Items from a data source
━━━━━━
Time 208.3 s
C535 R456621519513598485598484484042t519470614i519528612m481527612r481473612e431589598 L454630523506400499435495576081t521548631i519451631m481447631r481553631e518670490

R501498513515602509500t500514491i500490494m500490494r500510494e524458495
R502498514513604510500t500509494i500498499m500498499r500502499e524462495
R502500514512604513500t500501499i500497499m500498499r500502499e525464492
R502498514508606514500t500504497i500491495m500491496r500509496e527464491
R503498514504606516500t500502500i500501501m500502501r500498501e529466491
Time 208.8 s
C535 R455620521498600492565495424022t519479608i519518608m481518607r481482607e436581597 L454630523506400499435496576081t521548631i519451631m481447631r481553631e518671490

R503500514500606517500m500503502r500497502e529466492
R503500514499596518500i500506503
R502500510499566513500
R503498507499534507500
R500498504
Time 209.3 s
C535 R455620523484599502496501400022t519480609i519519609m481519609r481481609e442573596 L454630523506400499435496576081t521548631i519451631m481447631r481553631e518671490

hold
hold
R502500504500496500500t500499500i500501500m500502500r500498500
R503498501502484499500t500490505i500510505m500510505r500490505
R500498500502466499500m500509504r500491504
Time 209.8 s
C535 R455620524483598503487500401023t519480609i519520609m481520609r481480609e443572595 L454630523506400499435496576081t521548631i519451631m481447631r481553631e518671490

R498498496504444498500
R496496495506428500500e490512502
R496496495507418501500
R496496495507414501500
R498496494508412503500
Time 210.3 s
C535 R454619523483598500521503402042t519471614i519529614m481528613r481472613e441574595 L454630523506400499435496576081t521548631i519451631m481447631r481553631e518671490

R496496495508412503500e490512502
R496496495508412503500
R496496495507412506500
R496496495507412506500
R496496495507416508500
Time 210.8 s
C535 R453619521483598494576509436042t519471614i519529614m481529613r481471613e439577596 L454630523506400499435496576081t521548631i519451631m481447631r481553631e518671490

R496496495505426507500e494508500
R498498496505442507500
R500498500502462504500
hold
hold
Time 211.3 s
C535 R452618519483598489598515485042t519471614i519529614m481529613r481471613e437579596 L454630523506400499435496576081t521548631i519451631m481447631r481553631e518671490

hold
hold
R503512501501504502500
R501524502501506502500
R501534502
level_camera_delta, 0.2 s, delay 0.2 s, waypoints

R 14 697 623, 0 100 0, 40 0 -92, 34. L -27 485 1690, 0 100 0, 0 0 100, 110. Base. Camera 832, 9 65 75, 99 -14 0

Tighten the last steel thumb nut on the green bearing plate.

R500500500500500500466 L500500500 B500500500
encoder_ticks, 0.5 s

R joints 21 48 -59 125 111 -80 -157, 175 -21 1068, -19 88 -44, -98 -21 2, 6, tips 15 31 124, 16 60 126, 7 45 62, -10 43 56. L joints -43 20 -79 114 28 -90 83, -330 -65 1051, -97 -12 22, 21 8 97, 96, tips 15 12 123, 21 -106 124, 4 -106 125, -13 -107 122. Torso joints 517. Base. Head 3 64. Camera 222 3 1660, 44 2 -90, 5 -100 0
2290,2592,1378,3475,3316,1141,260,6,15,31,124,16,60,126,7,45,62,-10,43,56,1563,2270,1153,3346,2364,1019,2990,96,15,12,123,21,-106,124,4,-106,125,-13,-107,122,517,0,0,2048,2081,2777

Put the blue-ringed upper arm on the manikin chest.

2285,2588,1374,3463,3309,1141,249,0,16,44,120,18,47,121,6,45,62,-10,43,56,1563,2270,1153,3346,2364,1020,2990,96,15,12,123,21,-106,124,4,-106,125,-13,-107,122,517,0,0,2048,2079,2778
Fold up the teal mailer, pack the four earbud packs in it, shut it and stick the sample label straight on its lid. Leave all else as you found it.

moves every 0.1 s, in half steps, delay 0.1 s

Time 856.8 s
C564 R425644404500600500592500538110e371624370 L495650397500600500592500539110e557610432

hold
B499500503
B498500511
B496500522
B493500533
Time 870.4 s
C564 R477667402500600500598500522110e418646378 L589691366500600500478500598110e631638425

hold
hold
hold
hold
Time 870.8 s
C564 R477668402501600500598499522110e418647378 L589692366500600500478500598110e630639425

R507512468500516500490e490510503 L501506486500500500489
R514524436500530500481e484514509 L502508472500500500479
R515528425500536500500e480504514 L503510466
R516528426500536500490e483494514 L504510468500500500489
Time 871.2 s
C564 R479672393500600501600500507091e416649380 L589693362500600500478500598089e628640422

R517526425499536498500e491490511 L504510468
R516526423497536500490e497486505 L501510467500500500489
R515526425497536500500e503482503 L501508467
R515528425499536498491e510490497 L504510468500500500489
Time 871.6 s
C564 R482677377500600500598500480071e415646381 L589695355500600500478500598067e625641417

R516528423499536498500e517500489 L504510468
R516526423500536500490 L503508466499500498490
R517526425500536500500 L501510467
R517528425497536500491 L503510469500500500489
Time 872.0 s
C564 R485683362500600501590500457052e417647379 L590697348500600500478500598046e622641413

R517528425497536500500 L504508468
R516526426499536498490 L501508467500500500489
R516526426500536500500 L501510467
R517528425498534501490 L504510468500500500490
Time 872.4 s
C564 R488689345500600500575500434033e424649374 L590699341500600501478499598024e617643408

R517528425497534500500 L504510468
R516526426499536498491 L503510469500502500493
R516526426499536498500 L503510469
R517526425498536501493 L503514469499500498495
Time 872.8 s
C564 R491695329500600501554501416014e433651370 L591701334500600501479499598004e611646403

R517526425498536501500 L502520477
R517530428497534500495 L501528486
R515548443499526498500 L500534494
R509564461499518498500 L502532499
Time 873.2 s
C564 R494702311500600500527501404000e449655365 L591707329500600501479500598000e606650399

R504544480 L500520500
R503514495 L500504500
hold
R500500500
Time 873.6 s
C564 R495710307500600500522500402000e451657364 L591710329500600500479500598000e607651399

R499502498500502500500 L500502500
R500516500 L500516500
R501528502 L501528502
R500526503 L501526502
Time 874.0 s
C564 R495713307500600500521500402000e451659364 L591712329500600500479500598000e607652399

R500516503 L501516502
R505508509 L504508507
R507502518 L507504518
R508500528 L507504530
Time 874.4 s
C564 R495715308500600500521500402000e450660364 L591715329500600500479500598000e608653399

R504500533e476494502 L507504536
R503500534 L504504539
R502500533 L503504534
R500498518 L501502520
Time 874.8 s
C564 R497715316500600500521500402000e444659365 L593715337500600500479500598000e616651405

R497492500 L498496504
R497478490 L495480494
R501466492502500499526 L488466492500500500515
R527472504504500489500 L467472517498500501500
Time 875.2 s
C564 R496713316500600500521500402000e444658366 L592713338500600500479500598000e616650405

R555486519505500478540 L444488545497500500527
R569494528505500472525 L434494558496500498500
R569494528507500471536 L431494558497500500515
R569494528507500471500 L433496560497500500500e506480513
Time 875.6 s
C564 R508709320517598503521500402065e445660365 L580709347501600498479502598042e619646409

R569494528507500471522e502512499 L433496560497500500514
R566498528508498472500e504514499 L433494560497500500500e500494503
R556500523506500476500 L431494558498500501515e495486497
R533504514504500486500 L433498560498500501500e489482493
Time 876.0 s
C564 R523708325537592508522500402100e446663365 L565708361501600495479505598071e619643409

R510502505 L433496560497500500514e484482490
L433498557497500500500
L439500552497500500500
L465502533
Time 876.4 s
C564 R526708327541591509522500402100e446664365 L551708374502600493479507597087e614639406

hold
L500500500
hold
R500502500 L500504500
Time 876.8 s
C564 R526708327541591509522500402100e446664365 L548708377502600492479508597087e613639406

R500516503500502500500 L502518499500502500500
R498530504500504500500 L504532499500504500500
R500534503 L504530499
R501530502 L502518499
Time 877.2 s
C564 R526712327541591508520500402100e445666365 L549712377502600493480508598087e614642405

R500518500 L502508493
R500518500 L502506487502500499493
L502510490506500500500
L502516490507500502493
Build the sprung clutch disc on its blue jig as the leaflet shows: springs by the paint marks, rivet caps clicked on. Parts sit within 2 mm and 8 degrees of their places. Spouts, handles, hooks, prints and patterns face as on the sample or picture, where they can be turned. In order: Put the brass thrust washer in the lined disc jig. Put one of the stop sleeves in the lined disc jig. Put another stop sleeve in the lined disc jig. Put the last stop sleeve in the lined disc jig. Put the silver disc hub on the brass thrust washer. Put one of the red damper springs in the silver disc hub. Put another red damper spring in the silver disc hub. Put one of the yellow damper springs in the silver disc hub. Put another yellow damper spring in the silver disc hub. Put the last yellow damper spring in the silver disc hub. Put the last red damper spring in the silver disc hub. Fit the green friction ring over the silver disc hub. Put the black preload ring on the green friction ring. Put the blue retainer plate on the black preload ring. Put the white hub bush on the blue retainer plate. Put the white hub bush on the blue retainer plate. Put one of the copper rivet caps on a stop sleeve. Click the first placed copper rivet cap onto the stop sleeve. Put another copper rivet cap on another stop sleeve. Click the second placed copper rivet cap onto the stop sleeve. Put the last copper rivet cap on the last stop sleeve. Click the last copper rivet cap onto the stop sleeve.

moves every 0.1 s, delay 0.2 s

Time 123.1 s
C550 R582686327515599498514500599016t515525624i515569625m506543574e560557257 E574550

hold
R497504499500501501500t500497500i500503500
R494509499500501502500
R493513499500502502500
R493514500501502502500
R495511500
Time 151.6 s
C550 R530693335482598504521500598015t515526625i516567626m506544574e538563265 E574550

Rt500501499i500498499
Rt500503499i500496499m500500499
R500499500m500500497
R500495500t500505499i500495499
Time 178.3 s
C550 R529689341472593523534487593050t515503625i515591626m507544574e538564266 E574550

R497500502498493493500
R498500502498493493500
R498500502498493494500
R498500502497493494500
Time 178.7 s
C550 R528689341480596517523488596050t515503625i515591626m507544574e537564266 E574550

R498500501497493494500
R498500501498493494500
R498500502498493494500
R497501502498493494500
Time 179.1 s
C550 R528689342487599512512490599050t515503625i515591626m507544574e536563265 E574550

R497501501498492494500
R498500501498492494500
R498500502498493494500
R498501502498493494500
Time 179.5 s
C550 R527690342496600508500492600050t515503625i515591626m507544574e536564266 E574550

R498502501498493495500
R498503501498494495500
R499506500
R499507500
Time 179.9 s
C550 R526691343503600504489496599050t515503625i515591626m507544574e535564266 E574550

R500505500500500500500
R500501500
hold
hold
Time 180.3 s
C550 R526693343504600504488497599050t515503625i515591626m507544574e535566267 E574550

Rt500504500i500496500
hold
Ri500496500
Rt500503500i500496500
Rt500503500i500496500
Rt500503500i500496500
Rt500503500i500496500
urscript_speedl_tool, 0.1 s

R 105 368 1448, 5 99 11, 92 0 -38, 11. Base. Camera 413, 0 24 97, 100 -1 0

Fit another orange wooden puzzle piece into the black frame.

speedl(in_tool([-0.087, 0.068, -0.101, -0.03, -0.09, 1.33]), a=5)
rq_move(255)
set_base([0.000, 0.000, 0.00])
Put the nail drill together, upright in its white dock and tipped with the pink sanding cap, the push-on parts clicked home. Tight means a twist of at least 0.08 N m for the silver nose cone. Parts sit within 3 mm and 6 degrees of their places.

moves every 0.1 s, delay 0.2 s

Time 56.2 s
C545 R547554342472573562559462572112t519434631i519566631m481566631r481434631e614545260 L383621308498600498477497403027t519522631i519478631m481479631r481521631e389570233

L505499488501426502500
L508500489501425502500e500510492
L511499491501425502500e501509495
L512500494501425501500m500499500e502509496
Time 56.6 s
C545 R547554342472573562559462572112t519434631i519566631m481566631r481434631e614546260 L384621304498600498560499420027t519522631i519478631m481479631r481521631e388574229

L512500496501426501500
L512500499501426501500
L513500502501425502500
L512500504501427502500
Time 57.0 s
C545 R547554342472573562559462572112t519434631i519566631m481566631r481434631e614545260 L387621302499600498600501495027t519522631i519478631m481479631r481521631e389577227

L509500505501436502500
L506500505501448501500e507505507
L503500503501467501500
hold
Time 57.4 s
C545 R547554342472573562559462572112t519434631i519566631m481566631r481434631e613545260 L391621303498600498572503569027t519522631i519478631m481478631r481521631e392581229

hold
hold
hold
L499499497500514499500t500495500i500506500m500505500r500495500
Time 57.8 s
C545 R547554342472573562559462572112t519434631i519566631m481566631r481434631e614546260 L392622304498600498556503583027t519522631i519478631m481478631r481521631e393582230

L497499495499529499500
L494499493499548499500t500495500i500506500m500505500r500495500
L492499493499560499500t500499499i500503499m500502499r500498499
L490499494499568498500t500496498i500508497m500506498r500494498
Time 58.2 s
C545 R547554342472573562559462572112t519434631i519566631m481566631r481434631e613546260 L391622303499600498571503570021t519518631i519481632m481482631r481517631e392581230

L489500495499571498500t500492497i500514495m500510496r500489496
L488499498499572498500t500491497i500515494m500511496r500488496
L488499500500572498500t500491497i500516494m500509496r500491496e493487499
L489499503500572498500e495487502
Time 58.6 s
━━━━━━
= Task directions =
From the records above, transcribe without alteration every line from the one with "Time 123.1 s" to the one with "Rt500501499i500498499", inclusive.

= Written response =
Time 123.1 s
C550 R582686327515599498514500599016t515525624i515569625m506543574e560557257 E574550

hold
R497504499500501501500t500497500i500503500
R494509499500501502500
R493513499500502502500
R493514500501502502500
R495511500
Time 151.6 s
C550 R530693335482598504521500598015t515526625i516567626m506544574e538563265 E574550

Rt500501499i500498499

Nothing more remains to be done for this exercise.